La poésie scientifique

À une époque où la poésie n'a pas pour unique vocation d'exprimer les soubresauts de la vie intérieure, il est fréquent de voir cette dernière s'inscrire dans la visée encyclopédique liée à l'humanisme. Ainsi, il n'est pas étonnant de voir Belleau entreprendre un exposé gemmologique dans les Nouveaux Eschanges des pierres precieuses, vertus et proprietez d'icelles (1576), ou Baïf rejoindre Pontano dans le propos cosmologique des Météores à partir de 1567. Dans une perspective plus globale et historique, Scève retrace les débuts de l'humanité post-lapsaire dans son Microcosme (1562), avant que Du Bartas remonte jusqu'à la création originelle dans sa Sepmaine (1578) pour chanter la complexité et la beauté du travail divin.

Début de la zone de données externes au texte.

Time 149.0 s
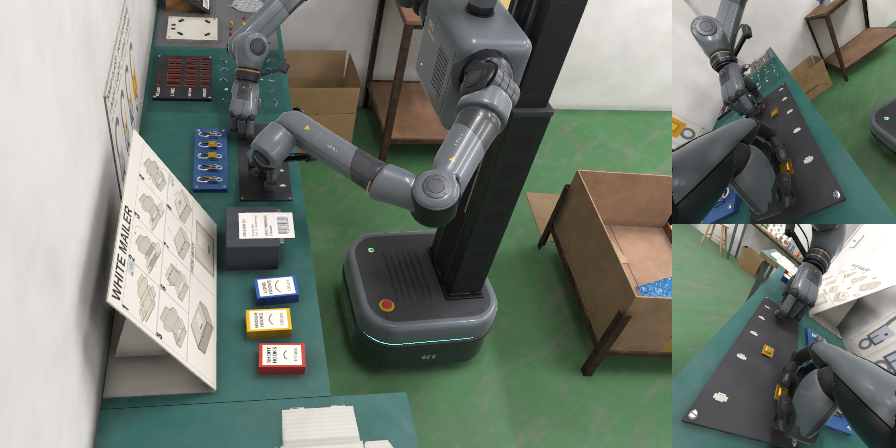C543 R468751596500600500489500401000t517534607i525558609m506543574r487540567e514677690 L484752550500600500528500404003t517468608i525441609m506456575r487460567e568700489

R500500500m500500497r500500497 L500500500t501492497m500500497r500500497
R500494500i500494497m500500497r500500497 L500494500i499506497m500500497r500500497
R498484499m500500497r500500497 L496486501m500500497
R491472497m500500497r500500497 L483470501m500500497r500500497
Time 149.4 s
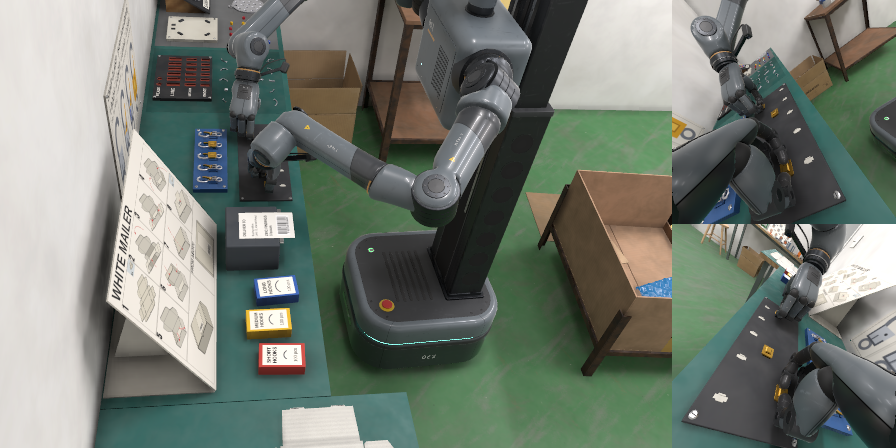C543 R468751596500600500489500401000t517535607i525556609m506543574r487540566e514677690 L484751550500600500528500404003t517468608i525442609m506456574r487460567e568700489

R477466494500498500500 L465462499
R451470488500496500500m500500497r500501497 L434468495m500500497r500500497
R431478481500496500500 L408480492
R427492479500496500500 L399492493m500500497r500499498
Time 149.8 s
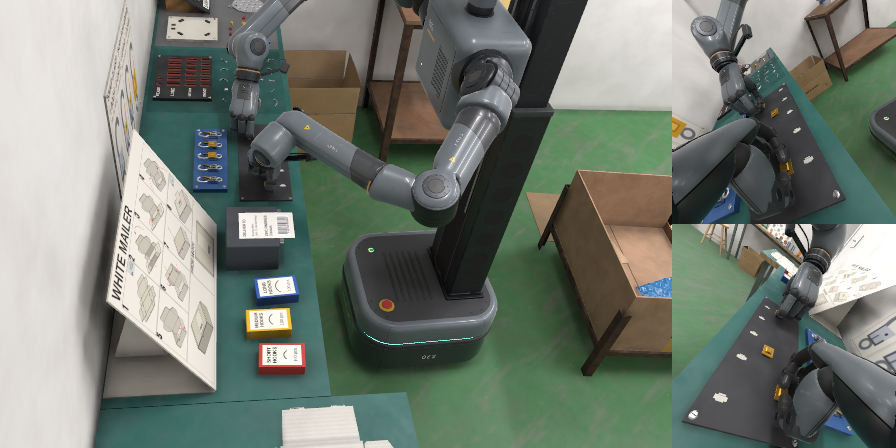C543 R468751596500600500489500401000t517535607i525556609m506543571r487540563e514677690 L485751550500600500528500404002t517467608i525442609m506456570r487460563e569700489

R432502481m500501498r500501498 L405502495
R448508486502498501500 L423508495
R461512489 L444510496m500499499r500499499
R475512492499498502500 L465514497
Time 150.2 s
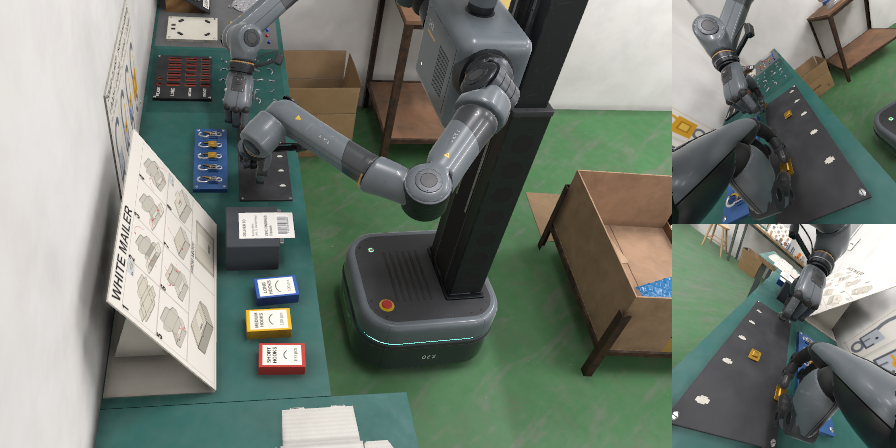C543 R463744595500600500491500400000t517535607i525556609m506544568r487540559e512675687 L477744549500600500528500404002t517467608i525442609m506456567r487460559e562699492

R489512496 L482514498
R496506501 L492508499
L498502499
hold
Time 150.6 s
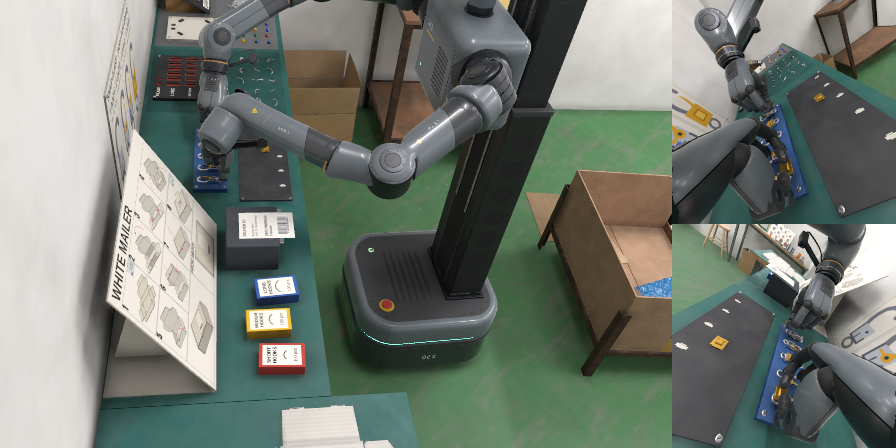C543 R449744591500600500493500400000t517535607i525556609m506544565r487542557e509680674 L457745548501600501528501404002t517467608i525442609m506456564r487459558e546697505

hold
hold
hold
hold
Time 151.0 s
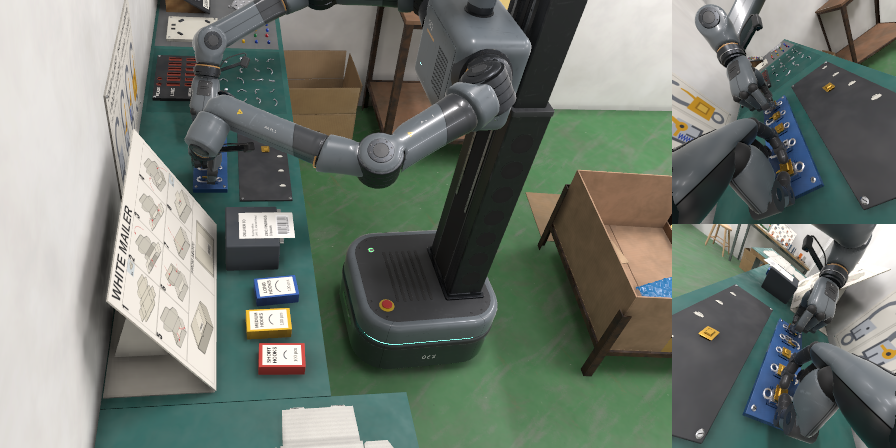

La poésie spirituelle et les débuts du baroque

La poésie, notamment à travers la production de la Pléiade, avait joué avant tout sur la surprise, la déstabilisation du lecteur par une multiplication des points de vue, une déstructuration des formes perdues dans d'incessantes métamorphoses, une prolifération des motifs effaçant la perception immédiate de tout ordre d'ensemble. Cette esthétique, que l'on a qualifiée de « maniériste », a avant tout été reliée à une intention ludique, voire à une vision du monde sceptique et relativiste. Mais une autre influence va s'affirmer progressivement sous l'effet de la Contre-Réforme et des canons esthétiques liés au renouveau de la pastorale qu'elle cherche à promouvoir ; on tend de plus en plus à privilégier une alliance de l'éloquence sacrée et du movere cicéronien. Il en résulte, bien au-delà de la simple surprise ménagée subtilement par le maniérisme, une esthétique du choc visuel, de l'énergie et de la peinture du mouvement perpétuel et chaotique qui guette celui qui ne trouve pas en Dieu son point d'attache. La littérature prend en charge une mission protreptique : il s'agit de pousser l'âme par le biais des émotions les plus fortes à se dépouiller pour se tourner vers Dieu. Agrippa d'Aubigné a eu une importance décisive et singulière dans l'instauration du baroque, en peignant dans ses Tragiques les tribulations des fidèles protestants, comparables à celles du peuple d'Israël. Cette vaste vision dramatique et apocalyptique, finissant par l'avènement du règne de Dieu et la rétribution des justes, a lié à une ambition polémique une réflexion religieuse fondée sur le choc des images les plus vives. Cette ouverture à la conversion par la contemplation d'un effet visuel constitue le nerf de la poétique des Théorèmes de La Ceppède (1613) consacrés à la passion, du Mespris de la vie de Chassignet (1594) ou même des Méditations de Sponde (1588) ; la peinture de l'inconstance de la vie humaine, creusant le désir de la stabilité retrouvée dans l'acte de foi, contribue fortement à l'émergence de motifs qui vont s'épanouir au début du siècle suivant dans une poésie baroque, mais amoureuse cette fois.